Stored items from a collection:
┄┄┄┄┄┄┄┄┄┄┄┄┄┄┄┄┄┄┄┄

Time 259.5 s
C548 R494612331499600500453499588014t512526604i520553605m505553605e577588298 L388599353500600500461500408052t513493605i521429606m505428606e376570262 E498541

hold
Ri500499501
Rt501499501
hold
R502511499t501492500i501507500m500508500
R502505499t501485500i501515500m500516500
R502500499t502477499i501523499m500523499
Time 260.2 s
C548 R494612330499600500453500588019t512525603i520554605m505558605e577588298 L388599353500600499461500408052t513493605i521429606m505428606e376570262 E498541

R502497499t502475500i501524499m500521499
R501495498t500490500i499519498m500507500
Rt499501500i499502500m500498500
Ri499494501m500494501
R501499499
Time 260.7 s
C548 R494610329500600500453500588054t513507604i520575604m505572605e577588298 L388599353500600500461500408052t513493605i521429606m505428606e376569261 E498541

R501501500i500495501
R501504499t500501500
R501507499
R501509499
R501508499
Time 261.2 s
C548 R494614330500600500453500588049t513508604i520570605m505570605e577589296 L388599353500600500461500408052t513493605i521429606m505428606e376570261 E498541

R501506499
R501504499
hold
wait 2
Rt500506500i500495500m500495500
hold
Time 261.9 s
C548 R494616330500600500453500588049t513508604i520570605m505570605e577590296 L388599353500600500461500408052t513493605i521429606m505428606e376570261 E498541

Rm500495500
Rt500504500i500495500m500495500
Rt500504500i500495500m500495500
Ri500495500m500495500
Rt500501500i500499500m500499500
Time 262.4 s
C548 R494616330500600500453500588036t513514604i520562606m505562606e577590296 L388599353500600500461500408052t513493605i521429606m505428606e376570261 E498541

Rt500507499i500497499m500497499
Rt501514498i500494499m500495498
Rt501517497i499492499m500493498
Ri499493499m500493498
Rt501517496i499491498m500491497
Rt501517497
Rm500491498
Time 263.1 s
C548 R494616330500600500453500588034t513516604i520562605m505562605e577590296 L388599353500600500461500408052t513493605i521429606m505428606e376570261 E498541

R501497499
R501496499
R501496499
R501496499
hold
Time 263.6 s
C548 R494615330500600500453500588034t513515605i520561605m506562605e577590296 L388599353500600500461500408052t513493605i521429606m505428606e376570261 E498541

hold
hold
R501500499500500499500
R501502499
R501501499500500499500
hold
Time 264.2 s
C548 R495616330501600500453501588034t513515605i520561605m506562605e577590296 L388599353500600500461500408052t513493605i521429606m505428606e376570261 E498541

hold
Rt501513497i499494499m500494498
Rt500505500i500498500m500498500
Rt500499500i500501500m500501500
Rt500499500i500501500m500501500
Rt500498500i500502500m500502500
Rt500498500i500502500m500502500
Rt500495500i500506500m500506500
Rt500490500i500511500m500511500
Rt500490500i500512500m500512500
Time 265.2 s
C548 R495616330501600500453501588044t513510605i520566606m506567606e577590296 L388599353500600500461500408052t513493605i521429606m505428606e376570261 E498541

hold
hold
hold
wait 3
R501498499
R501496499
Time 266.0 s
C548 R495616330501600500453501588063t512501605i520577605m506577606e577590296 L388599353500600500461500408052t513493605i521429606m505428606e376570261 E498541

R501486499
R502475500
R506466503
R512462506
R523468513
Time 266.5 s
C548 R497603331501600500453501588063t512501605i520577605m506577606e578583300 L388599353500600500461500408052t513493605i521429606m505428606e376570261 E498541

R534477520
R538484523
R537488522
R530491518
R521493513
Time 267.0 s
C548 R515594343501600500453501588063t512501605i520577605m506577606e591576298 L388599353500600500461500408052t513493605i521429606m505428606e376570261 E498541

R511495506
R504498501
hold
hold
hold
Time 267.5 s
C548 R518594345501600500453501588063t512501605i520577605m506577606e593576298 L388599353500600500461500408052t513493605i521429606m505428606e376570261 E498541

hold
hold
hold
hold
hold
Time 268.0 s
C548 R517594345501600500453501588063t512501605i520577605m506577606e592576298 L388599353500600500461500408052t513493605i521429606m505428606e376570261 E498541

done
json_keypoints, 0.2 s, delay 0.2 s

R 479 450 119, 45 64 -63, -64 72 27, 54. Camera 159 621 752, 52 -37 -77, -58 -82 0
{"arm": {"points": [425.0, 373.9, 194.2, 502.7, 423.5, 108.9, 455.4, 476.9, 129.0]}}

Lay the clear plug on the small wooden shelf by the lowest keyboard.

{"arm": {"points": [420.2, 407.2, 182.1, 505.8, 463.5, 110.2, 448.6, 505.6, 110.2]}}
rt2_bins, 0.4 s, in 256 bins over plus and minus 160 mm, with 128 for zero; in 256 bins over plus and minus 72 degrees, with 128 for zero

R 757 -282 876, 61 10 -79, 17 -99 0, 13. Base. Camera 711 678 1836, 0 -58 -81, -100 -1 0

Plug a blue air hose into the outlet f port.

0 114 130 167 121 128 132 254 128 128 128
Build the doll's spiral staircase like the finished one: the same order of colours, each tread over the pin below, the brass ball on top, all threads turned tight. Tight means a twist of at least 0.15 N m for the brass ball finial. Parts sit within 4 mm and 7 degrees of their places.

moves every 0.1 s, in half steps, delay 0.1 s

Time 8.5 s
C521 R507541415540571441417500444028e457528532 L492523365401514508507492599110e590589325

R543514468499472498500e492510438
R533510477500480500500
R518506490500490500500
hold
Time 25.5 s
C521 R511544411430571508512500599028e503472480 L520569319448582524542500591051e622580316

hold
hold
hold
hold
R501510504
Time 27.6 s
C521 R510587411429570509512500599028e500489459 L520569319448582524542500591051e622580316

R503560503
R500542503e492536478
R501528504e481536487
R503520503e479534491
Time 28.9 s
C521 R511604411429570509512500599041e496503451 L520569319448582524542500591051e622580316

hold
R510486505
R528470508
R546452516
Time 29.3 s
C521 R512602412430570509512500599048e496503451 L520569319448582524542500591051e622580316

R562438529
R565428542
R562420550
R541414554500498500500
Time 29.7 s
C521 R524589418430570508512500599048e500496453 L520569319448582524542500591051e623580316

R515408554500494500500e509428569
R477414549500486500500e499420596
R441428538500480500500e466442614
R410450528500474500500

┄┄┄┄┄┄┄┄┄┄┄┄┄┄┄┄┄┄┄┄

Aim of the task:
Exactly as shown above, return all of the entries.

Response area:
Time 259.5 s
C548 R494612331499600500453499588014t512526604i520553605m505553605e577588298 L388599353500600500461500408052t513493605i521429606m505428606e376570262 E498541

hold
Ri500499501
Rt501499501
hold
R502511499t501492500i501507500m500508500
R502505499t501485500i501515500m500516500
R502500499t502477499i501523499m500523499
Time 260.2 s
C548 R494612330499600500453500588019t512525603i520554605m505558605e577588298 L388599353500600499461500408052t513493605i521429606m505428606e376570262 E498541

R502497499t502475500i501524499m500521499
R501495498t500490500i499519498m500507500
Rt499501500i499502500m500498500
Ri499494501m500494501
R501499499
Time 260.7 s
C548 R494610329500600500453500588054t513507604i520575604m505572605e577588298 L388599353500600500461500408052t513493605i521429606m505428606e376569261 E498541

R501501500i500495501
R501504499t500501500
R501507499
R501509499
R501508499
Time 261.2 s
C548 R494614330500600500453500588049t513508604i520570605m505570605e577589296 L388599353500600500461500408052t513493605i521429606m505428606e376570261 E498541

R501506499
R501504499
hold
wait 2
Rt500506500i500495500m500495500
hold
Time 261.9 s
C548 R494616330500600500453500588049t513508604i520570605m505570605e577590296 L388599353500600500461500408052t513493605i521429606m505428606e376570261 E498541

Rm500495500
Rt500504500i500495500m500495500
Rt500504500i500495500m500495500
Ri500495500m500495500
Rt500501500i500499500m500499500
Time 262.4 s
C548 R494616330500600500453500588036t513514604i520562606m505562606e577590296 L388599353500600500461500408052t513493605i521429606m505428606e376570261 E498541

Rt500507499i500497499m500497499
Rt501514498i500494499m500495498
Rt501517497i499492499m500493498
Ri499493499m500493498
Rt501517496i499491498m500491497
Rt501517497
Rm500491498
Time 263.1 s
C548 R494616330500600500453500588034t513516604i520562605m505562605e577590296 L388599353500600500461500408052t513493605i521429606m505428606e376570261 E498541

R501497499
R501496499
R501496499
R501496499
hold
Time 263.6 s
C548 R494615330500600500453500588034t513515605i520561605m506562605e577590296 L388599353500600500461500408052t513493605i521429606m505428606e376570261 E498541

hold
hold
R501500499500500499500
R501502499
R501501499500500499500
hold
Time 264.2 s
C548 R495616330501600500453501588034t513515605i520561605m506562605e577590296 L388599353500600500461500408052t513493605i521429606m505428606e376570261 E498541

hold
Rt501513497i499494499m500494498
Rt500505500i500498500m500498500
Rt500499500i500501500m500501500
Rt500499500i500501500m500501500
Rt500498500i500502500m500502500
Rt500498500i500502500m500502500
Rt500495500i500506500m500506500
Rt500490500i500511500m500511500
Rt500490500i500512500m500512500
Time 265.2 s
C548 R495616330501600500453501588044t513510605i520566606m506567606e577590296 L388599353500600500461500408052t513493605i521429606m505428606e376570261 E498541

hold
hold
hold
wait 3
R501498499
R501496499
Time 266.0 s
C548 R495616330501600500453501588063t512501605i520577605m506577606e577590296 L388599353500600500461500408052t513493605i521429606m505428606e376570261 E498541

R501486499
R502475500
R506466503
R512462506
R523468513
Time 266.5 s
C548 R497603331501600500453501588063t512501605i520577605m506577606e578583300 L388599353500600500461500408052t513493605i521429606m505428606e376570261 E498541

R534477520
R538484523
R537488522
R530491518
R521493513
Time 267.0 s
C548 R515594343501600500453501588063t512501605i520577605m506577606e591576298 L388599353500600500461500408052t513493605i521429606m505428606e376570261 E498541

R511495506
R504498501
hold
hold
hold
Time 267.5 s
C548 R518594345501600500453501588063t512501605i520577605m506577606e593576298 L388599353500600500461500408052t513493605i521429606m505428606e376570261 E498541

hold
hold
hold
hold
hold
Time 268.0 s
C548 R517594345501600500453501588063t512501605i520577605m506577606e592576298 L388599353500600500461500408052t513493605i521429606m505428606e376570261 E498541

done
json_keypoints, 0.2 s, delay 0.2 s

R 479 450 119, 45 64 -63, -64 72 27, 54. Camera 159 621 752, 52 -37 -77, -58 -82 0
{"arm": {"points": [425.0, 373.9, 194.2, 502.7, 423.5, 108.9, 455.4, 476.9, 129.0]}}

Lay the clear plug on the small wooden shelf by the lowest keyboard.

{"arm": {"points": [420.2, 407.2, 182.1, 505.8, 463.5, 110.2, 448.6, 505.6, 110.2]}}
rt2_bins, 0.4 s, in 256 bins over plus and minus 160 mm, with 128 for zero; in 256 bins over plus and minus 72 degrees, with 128 for zero

R 757 -282 876, 61 10 -79, 17 -99 0, 13. Base. Camera 711 678 1836, 0 -58 -81, -100 -1 0

Plug a blue air hose into the outlet f port.

0 114 130 167 121 128 132 254 128 128 128
Build the doll's spiral staircase like the finished one: the same order of colours, each tread over the pin below, the brass ball on top, all threads turned tight. Tight means a twist of at least 0.15 N m for the brass ball finial. Parts sit within 4 mm and 7 degrees of their places.

moves every 0.1 s, in half steps, delay 0.1 s

Time 8.5 s
C521 R507541415540571441417500444028e457528532 L492523365401514508507492599110e590589325

R543514468499472498500e492510438
R533510477500480500500
R518506490500490500500
hold
Time 25.5 s
C521 R511544411430571508512500599028e503472480 L520569319448582524542500591051e622580316

hold
hold
hold
hold
R501510504
Time 27.6 s
C521 R510587411429570509512500599028e500489459 L520569319448582524542500591051e622580316

R503560503
R500542503e492536478
R501528504e481536487
R503520503e479534491
Time 28.9 s
C521 R511604411429570509512500599041e496503451 L520569319448582524542500591051e622580316

hold
R510486505
R528470508
R546452516
Time 29.3 s
C521 R512602412430570509512500599048e496503451 L520569319448582524542500591051e622580316

R562438529
R565428542
R562420550
R541414554500498500500
Time 29.7 s
C521 R524589418430570508512500599048e500496453 L520569319448582524542500591051e623580316

R515408554500494500500e509428569
R477414549500486500500e499420596
R441428538500480500500e466442614
R410450528500474500500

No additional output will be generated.